The one additional feature I wish dialysis machines had



Dr. John Agar asked all the patients on the Home Hemodialysis group on Facebook a few weeks back, what additional features we would like on hemodialysis machines? I don't remember the exact words and I don't even remember what I answered.

Thinking about it now, I feel that if there was an accurate way for hemodialysis machines to determine how much above my dry weight I actually was, I think it would make my life a lot easier.

Dry weight is the weight of a dialysis patient assuming there is no excess fluid in the body. Since the kidneys of a dialysis patient do not work, excess fluid and toxins that healthy kidneys remove, start accumulating in the body leading to various complications. These are removed during the dialysis treatment.

While toxins are removed automatically based on the concentration gradient between the blood and a fluid called dialysate and we usually do not 'set' the amount of these toxins to be removed, the fluid is removed based on a machine setting. You basically 'set' the machine to remove a certain amount of fluid. If you're a good boy or girl, this is typically under 1 to 2 litres. If, on the other hand, you're like me, a non-compliant patient, this could be up to 5 litres sometimes!

Now the tricky part is figuring out how much to remove? Apart from the additional fluid, the patient's weight might have risen or fallen due to various other factors - exercise, nutrition, just after a meal etc. For us nocturnal patients, the last one of these is typically the culprit. Your weight may be off depending on how light or heavy your dinner was and how long after dinner did you check your weight to determine your fluid removal goal.

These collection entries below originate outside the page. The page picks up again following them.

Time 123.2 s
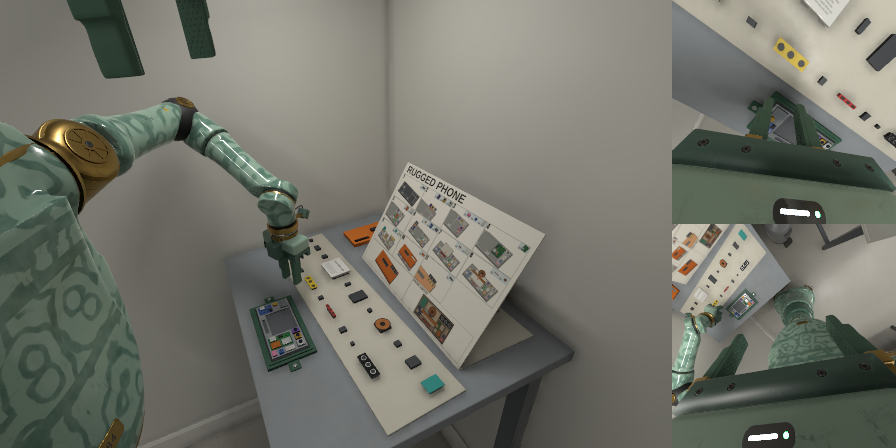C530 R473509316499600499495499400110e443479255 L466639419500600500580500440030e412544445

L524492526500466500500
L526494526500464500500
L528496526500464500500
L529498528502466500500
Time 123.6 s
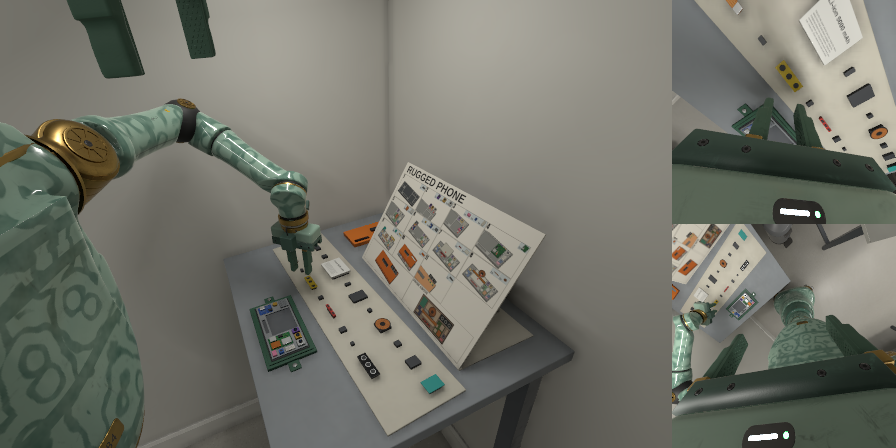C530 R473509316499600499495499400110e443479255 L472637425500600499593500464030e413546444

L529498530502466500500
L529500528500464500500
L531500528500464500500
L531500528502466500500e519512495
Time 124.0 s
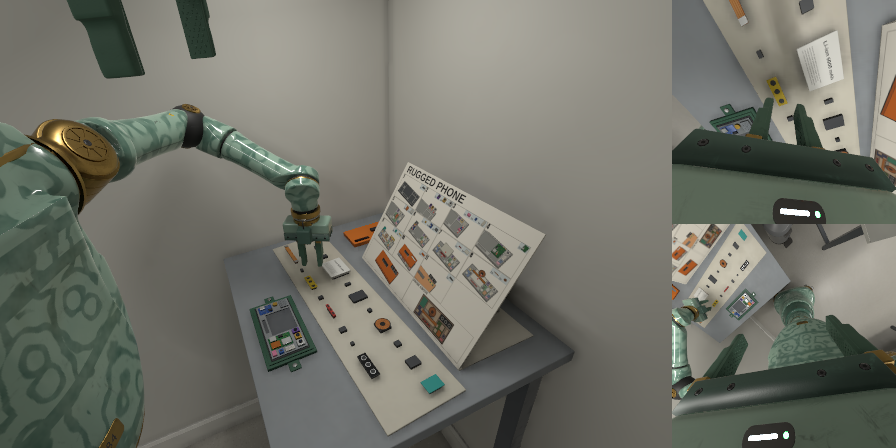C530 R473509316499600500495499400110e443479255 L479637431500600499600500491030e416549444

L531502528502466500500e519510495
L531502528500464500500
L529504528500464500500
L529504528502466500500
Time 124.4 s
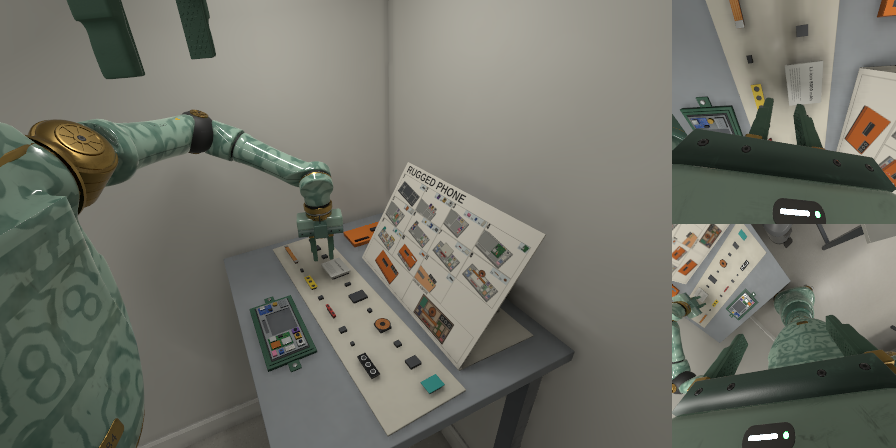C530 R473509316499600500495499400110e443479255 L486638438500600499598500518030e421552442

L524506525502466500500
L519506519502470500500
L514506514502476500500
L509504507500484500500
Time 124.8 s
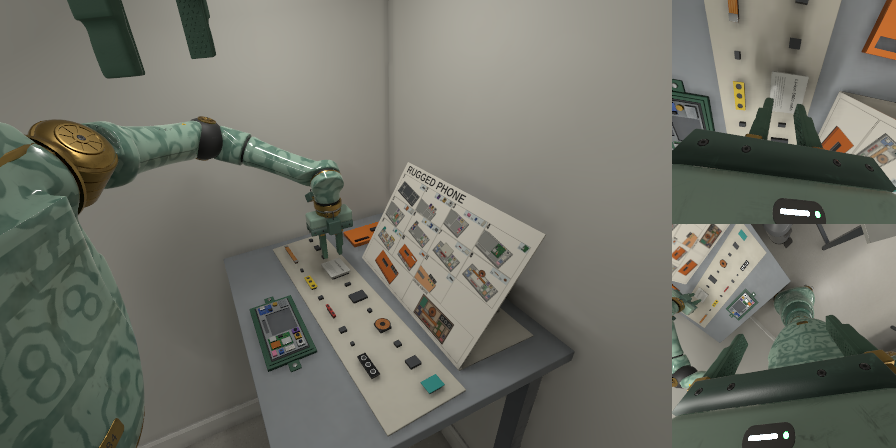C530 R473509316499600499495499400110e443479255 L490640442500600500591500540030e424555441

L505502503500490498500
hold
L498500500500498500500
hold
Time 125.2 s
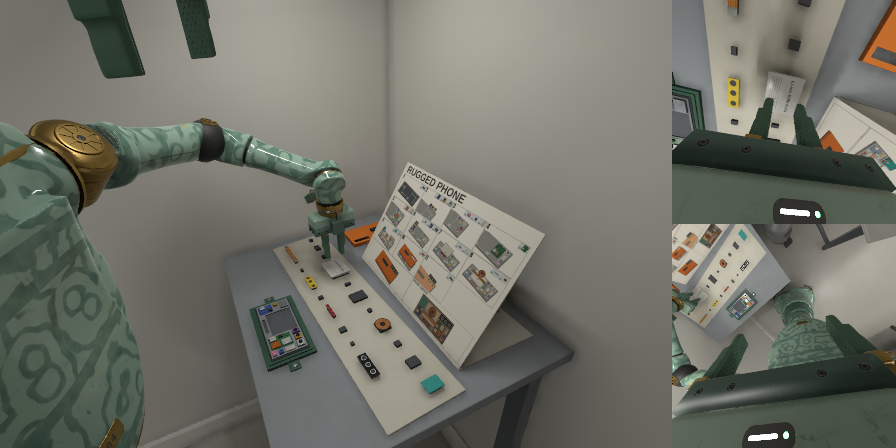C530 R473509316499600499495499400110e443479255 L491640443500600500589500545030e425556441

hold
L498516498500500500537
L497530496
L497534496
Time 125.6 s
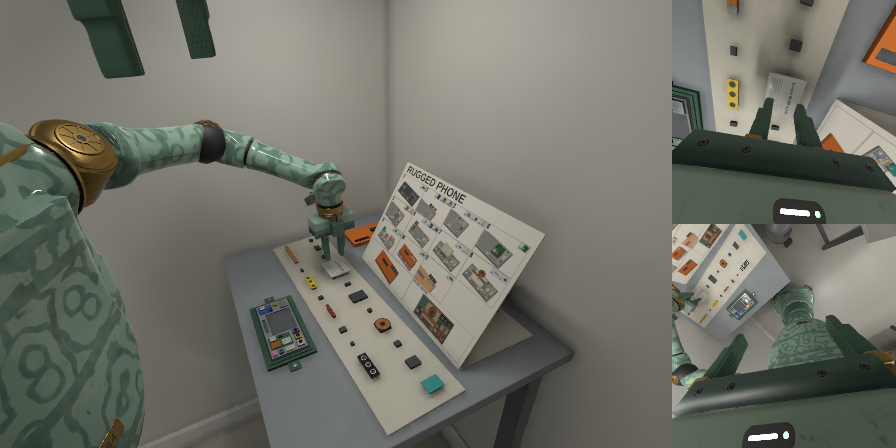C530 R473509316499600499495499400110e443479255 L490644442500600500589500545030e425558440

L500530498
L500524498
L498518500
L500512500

Due to this, I have often tried to remove too much or too little fluid leading to all kinds of issues.

If the hemodialysis machine could automatically detect the amount of excess fluid and advise me to remove a certain amount, I could either accept or ignore that advice. The technology I think is already available. I have seen a machine some time back that used Bioimpedance to determine the amount of excess fluid in the body. It wasn't accurate enough though.

By improving the accuracy and integrating this technology into the hemodialysis machines, I am sure many patients would be saved from complications such as cramps, hypotension and breathlessness due to wrongly setting fluid removal goals during hemodialysis treatments.

Comments

jogalamurali said…
Hi Kamal,

Sorry that I have missed to see and read this post before and just come across today and so would like to share the below information which may be helpful to fix your Dry Weight.

I don't think it is the Technology of Bioimpedance. Its actually a IVC Scanner.

In Apollo, Jubilees hills, they DO a SCAN (the machine is similar to 2D-Echo Scanner) to figure out the patient Dry-weight. With this machine they scan the IVC (Inferior Vena cava), the large vein that carries the blood from the entire lower part of the body and connects to heart.

if the patient is near about his/her Dry-weight, the IVC shows the required compression in SCAN. If the patient has some excess fluid in the body i.e with fluid overload, then IVC in the body gets dilated and it will show less compression in the SCAN. (This is what I could understand from the explanation while discussing with the doctor).
With the help of this periodical SCAN, there, they slightly adjust the patient's UltraFiltration volume. this way it is useful in fixing the Dry-weight which normally changes due to various factors that you mentioned.

Last Year, as I was suffering with uncontrolled hypertension, my Doctor advised me to first figure out the dry-weight before increasing the Dosage of medicines. But they were not doing this SCAN as OP diagnosis. One Doctor (PG Student) was doing Project study on this subject then, and he was doing this SCAN for all the Dialysis patients.



Kamal D Shah said…
Oh ok. Thanks for the information Murali.